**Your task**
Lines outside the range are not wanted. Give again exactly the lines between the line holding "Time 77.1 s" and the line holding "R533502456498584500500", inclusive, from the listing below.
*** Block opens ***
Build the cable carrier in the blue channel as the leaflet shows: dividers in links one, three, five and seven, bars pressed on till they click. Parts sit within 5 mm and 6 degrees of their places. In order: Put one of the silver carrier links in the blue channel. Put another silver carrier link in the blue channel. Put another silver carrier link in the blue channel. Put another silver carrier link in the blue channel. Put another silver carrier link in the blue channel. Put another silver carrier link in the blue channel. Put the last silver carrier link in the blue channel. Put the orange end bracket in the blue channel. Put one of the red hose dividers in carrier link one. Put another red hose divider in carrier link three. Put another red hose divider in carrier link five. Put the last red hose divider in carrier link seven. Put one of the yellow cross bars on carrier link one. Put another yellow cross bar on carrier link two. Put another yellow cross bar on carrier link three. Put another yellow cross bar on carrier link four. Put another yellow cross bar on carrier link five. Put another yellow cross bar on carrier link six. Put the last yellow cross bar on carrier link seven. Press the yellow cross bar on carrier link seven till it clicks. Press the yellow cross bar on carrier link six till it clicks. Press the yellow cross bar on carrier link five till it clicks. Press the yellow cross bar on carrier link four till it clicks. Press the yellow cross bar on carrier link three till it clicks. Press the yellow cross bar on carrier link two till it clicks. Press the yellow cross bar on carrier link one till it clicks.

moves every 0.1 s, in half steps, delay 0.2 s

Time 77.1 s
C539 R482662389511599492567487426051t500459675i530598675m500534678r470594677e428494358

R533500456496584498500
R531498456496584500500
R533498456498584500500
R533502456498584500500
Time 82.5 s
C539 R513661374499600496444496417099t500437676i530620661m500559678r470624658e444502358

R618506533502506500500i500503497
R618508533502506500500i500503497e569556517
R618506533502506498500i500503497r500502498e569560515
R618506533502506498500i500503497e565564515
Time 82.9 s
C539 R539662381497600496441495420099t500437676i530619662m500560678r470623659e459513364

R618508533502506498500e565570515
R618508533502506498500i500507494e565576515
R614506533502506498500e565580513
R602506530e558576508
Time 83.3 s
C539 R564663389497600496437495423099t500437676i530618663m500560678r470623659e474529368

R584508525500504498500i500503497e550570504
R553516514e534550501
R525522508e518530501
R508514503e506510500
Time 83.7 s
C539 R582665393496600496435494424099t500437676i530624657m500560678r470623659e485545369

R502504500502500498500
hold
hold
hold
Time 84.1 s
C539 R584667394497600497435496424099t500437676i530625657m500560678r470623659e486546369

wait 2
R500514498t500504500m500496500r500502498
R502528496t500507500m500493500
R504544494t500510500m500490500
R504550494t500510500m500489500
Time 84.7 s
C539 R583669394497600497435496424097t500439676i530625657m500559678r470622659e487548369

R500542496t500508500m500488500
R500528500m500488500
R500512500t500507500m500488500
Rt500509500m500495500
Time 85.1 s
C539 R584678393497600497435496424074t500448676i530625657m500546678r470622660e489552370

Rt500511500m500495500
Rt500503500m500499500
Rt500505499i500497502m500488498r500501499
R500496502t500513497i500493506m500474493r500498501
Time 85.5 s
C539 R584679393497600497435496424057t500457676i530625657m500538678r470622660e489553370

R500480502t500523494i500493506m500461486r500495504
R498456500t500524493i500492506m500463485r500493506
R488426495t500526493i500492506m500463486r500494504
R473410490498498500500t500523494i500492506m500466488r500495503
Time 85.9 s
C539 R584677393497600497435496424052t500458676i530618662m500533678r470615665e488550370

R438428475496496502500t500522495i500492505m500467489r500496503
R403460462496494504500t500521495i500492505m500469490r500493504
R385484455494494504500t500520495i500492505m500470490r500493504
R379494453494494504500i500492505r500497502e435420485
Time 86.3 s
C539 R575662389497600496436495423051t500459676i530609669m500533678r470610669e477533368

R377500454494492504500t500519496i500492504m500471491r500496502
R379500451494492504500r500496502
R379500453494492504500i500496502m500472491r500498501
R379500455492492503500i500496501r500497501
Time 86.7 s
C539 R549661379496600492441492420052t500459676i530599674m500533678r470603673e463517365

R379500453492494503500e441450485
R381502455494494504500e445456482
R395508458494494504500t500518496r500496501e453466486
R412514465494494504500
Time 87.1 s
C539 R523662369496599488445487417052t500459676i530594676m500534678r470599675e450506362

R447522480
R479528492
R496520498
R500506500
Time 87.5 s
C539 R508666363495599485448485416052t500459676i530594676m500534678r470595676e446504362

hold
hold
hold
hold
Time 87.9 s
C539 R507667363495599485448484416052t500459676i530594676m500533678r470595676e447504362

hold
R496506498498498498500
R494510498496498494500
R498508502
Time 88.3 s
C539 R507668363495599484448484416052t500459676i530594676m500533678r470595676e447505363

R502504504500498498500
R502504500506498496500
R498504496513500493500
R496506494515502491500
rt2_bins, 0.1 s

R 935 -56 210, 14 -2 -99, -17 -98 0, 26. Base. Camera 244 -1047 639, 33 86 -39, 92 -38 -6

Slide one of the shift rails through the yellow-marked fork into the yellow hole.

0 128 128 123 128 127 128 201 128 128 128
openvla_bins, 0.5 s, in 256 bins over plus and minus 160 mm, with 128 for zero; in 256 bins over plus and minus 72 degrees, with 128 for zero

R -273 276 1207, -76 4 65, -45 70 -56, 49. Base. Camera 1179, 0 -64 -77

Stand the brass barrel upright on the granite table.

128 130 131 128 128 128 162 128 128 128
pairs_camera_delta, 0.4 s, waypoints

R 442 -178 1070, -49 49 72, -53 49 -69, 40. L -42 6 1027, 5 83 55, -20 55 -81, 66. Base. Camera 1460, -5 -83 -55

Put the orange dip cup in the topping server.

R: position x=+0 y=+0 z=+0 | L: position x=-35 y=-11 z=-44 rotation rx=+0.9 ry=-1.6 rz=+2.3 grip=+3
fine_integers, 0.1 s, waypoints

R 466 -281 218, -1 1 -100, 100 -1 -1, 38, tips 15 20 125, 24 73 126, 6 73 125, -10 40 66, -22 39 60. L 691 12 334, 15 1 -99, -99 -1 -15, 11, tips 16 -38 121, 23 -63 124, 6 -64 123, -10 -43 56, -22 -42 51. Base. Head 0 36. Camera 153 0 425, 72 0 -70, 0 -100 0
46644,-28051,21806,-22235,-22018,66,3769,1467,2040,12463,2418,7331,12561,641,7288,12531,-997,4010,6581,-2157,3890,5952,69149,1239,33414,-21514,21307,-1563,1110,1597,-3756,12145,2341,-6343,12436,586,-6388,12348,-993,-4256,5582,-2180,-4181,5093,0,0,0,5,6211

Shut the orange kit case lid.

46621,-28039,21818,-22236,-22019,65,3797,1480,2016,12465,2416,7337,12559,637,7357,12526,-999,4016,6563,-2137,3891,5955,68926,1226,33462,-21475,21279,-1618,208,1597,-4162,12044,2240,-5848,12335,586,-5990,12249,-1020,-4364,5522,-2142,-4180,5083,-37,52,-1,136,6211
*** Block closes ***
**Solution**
Time 77.1 s
C539 R482662389511599492567487426051t500459675i530598675m500534678r470594677e428494358

R533500456496584498500
R531498456496584500500
R533498456498584500500
R533502456498584500500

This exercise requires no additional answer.